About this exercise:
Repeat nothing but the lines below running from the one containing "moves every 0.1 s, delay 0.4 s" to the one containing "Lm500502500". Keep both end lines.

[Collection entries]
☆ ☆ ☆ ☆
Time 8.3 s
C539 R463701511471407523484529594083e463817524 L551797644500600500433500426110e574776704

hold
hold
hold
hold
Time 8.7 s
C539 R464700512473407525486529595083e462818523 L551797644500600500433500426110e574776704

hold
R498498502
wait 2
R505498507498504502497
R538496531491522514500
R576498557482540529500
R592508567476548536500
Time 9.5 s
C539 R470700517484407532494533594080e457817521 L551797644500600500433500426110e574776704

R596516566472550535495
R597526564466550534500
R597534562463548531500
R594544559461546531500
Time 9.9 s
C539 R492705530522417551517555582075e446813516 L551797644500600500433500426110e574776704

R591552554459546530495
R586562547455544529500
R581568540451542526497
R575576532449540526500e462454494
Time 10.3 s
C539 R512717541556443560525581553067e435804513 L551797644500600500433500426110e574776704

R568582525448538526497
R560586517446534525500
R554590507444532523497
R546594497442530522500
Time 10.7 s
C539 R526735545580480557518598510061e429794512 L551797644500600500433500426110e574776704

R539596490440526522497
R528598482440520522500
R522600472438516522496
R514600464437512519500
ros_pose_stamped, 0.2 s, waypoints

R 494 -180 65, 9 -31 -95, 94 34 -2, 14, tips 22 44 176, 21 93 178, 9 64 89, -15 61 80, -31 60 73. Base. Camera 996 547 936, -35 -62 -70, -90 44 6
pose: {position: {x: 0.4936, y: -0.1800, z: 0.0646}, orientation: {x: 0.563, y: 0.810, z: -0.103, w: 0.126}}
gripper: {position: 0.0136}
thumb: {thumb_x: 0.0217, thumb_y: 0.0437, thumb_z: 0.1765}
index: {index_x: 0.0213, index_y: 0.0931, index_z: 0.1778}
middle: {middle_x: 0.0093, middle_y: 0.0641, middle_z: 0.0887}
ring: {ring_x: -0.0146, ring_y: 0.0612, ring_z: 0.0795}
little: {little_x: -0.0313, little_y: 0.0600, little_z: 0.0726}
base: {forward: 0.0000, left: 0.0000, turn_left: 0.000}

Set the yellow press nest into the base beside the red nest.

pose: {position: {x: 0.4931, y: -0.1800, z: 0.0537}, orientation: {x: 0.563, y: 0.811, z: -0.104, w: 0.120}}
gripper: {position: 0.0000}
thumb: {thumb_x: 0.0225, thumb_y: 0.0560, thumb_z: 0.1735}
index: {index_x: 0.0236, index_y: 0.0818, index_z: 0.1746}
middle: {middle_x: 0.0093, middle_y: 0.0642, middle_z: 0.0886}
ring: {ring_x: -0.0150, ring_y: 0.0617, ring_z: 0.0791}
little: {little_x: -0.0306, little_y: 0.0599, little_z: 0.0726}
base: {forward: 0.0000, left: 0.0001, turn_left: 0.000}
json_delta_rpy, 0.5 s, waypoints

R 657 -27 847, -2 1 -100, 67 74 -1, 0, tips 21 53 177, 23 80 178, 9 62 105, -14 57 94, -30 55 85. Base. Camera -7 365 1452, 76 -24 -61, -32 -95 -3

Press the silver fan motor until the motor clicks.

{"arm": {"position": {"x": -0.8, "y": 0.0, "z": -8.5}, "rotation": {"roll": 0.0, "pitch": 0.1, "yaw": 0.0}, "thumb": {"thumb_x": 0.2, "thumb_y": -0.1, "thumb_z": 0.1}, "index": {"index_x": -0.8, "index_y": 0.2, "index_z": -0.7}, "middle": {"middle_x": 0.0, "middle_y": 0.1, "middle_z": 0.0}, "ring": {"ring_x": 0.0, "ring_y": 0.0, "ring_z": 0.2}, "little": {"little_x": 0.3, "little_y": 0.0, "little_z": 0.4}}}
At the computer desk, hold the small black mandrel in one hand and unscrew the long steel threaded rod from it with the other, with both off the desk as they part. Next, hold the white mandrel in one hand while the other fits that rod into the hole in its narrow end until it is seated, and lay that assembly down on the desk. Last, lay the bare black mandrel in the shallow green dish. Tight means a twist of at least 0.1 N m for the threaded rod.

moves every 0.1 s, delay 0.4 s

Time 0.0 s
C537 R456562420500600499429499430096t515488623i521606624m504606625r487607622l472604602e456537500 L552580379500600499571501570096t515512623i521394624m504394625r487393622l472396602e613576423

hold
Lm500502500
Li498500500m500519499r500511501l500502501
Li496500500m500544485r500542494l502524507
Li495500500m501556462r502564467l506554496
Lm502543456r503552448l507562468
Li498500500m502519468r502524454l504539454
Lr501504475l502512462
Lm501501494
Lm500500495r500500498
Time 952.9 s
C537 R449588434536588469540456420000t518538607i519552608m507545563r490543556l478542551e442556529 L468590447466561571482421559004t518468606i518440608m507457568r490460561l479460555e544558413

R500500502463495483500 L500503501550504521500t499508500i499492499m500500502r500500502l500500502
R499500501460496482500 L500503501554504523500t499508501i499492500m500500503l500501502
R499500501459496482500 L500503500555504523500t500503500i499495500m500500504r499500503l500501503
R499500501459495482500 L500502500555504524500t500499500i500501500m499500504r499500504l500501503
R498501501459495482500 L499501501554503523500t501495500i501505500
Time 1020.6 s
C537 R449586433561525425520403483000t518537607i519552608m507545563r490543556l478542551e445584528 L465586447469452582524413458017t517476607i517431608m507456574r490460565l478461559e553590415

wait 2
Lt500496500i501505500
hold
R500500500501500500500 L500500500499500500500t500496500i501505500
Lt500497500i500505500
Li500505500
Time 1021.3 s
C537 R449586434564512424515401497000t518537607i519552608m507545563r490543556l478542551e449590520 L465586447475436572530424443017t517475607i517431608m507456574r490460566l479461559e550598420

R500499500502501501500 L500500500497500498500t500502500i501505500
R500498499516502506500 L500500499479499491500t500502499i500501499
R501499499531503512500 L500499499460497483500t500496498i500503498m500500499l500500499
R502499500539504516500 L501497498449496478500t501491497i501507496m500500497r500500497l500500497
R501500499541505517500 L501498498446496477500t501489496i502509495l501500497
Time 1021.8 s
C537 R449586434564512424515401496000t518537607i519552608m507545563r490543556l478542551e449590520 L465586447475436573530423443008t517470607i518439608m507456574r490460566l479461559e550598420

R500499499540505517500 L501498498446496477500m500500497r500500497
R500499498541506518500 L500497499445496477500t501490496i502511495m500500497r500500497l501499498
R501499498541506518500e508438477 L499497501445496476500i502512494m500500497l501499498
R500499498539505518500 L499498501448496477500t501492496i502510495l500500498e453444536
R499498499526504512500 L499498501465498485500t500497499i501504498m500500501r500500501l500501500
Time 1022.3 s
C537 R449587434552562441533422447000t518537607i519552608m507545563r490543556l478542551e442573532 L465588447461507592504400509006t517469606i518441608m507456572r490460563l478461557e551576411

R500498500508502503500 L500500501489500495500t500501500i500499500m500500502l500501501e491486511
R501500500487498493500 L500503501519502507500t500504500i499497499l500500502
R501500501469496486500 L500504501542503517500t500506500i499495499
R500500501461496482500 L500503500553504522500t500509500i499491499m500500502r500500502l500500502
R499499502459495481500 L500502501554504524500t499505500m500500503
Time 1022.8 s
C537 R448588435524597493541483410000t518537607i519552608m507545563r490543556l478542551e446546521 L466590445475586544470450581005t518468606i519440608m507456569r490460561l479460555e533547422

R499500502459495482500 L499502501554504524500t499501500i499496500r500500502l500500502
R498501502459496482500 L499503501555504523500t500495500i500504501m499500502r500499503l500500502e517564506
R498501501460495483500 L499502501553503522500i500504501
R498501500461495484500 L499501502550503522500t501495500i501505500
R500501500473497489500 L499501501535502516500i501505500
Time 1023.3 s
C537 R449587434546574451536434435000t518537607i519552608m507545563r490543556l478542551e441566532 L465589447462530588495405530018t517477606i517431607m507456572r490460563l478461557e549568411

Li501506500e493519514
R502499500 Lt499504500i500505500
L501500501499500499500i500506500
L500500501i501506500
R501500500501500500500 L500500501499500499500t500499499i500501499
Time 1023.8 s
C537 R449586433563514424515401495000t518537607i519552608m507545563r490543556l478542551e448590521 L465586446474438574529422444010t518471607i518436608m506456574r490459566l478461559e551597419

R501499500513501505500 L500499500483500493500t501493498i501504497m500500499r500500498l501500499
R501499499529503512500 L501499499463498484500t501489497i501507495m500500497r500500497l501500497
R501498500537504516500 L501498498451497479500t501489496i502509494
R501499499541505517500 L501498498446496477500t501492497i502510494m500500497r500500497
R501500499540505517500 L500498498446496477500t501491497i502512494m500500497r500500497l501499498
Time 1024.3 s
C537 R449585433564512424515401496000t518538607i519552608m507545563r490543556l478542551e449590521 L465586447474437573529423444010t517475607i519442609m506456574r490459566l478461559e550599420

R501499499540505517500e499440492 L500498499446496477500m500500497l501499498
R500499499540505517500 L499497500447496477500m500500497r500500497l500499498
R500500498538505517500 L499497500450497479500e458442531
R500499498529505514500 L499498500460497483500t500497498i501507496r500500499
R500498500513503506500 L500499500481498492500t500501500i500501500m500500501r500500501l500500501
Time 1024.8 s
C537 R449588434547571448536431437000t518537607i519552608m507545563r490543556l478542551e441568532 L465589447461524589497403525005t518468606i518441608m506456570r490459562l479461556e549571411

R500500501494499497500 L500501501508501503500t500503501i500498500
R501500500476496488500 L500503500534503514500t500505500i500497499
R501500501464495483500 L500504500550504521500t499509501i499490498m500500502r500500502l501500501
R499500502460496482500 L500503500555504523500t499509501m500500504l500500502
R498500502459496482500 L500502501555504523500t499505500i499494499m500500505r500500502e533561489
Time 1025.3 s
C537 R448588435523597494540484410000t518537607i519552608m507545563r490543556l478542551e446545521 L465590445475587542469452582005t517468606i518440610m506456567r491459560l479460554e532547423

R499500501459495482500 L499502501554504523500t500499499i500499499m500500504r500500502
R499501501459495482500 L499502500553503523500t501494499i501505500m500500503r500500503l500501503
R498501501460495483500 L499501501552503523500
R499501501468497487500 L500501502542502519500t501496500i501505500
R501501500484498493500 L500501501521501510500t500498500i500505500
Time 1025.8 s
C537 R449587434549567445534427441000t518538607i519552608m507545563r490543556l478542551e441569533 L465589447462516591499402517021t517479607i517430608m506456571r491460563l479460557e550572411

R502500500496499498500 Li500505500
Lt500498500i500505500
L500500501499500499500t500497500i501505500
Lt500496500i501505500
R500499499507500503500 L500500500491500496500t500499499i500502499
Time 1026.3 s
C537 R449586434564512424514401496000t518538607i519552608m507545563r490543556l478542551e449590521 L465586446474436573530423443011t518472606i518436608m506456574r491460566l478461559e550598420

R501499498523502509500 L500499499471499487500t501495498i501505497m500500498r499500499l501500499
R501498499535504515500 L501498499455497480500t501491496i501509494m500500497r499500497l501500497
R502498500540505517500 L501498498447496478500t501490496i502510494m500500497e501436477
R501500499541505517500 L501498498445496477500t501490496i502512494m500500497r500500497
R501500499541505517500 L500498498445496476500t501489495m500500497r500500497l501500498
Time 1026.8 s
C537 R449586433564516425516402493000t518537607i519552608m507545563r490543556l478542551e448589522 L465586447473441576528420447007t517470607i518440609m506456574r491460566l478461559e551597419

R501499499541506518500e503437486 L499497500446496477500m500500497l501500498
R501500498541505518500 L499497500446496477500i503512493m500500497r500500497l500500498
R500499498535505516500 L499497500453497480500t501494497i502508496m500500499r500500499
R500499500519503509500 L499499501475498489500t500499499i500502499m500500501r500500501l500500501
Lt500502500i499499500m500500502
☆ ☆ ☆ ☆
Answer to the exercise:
moves every 0.1 s, delay 0.4 s

Time 0.0 s
C537 R456562420500600499429499430096t515488623i521606624m504606625r487607622l472604602e456537500 L552580379500600499571501570096t515512623i521394624m504394625r487393622l472396602e613576423

hold
Lm500502500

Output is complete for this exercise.